No, it did not stay like this. Another round of check-ups came, and the nurse established I was already strong enough to be sent to the mine. So, I had to go down into the mine. I should not wish it to happen to my enemies! We had to load the coal into the trolleys, and we also had to carry support beams to the new shafts and galleries. There were ducts that were so narrow that we had to slide through them on our bellies. We were a thousand metres underground. The mine was so big that we were carried to the main galleries by train. The driver of the small train was a Russian woman, her lips were always covered with thick red lipstick, but she had lice on her skin… I still remember her. It was a cruel time for me, and also for my little sister. She was forced to load freshly made bricks, thirty-five kilos each, onto wagons. I visited her once at work, I wanted to help, but I only managed to lift a brick up to my knees. Ella wrote a letter to our parents, saying that they should sell everything and go to the West, because it was hell on earth here. But they did not listen to Ella, they stayed. They did not have to sell anything. A bit later, everything was taken away from the family by the communists.

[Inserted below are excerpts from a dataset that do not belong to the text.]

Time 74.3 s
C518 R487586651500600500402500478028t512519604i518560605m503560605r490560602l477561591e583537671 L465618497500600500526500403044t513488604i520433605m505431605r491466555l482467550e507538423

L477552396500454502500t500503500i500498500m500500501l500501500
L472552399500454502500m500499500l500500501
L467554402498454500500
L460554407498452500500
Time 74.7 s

So, you were allowed to write home? How did it happen?
At the beginning, we were not allowed to write letters. In fact, back home, people were told that the train which was transporting us was bombed on a bridge on the way. People at home believed we were dead. Later, we were allowed to write letters, but some of the more decent guards told us to write stuff which did not have to be censored. Ella’s letter still made it home, somehow, I still do not know how.

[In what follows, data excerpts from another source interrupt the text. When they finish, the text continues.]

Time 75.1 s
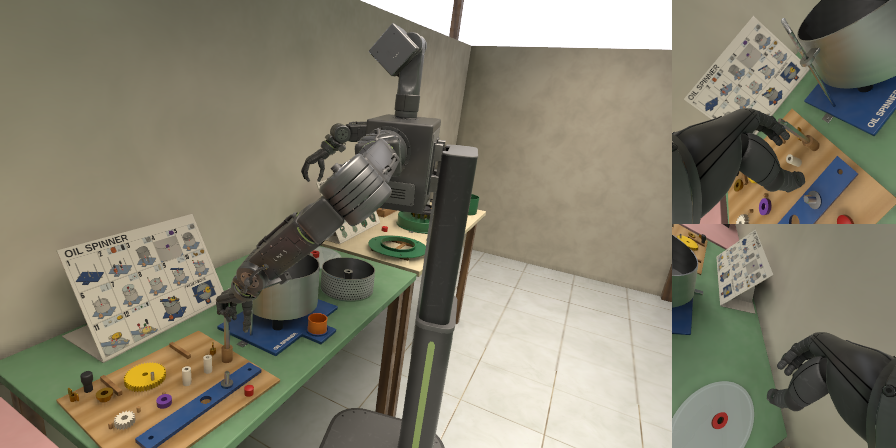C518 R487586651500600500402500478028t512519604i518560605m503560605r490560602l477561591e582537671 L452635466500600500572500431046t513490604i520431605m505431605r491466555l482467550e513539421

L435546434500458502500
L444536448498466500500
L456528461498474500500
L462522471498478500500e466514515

And the time also came when you could go home, too.
I was working my sixth week in the mine when the Russians started saying we could soon be heading home. But we hardly believed anything they were telling us by then. Finally, September 1947 came when we heard the news: we were allowed to return to Hungary. One eye wept, the other twinkled … Of course, we were not sad about leaving the camp, but because only Hungarians of the motherland were allowed to go, those from Transylvania and Southlanders had to stay. We had many friends among them, and we have never heard from them since, we do not know what happened to them.
Homecoming
How were you received when you returned?
After we crossed the bridge at Záhony, we got off the train, we dropped to our knees, and kissed our home soil. We were back home. People gave us white loaves of bread there, but when we arrived in Debrecen, what I saw just took my breath away. The railway station was beautifully decorated, and long rows of tables were set for us so that we could eat our fill after long years of suffering. People had been waiting for us.
And how did you get home eventually?
From Debrecen, we took a slow train to Abaújszántó. We were greeted by an arch of triumph, and the whole village gathered to welcome the survivors. Eleven people were taken away for three days “to do a little work,” and ten of us returned after two and a half years. It was a girl who died; her wedding took place shortly before she was taken away. The news of her death was brought by her brother. I don’t really remember how it was when I saw my parents and siblings again, I was not really myself then … At home, in the house, we told them about everything, slowly, with Ella. Her fiancé, Sándor, waited for her for almost three years. Soon enough, they got married. Our Dad was rather old when we got home; he used to tell everyone, all he wanted anymore was to see his daughters return from prison camp so that he could spend another year with them down here on earth. Indeed, he passed away a year later.
***
So, the head of the family died a year later: when the communist’s ‘nationalisation’ commenced, when the Fábián family lost all their assets, for which generations had worked hard to accumulate, decade after decade. It also marked the time when my grandmother met the man who became my grandfather. It was not their fault that the world they had lived in collapsed. She married without any money, but out of love; the beginning of a new era, with a chance at a new life.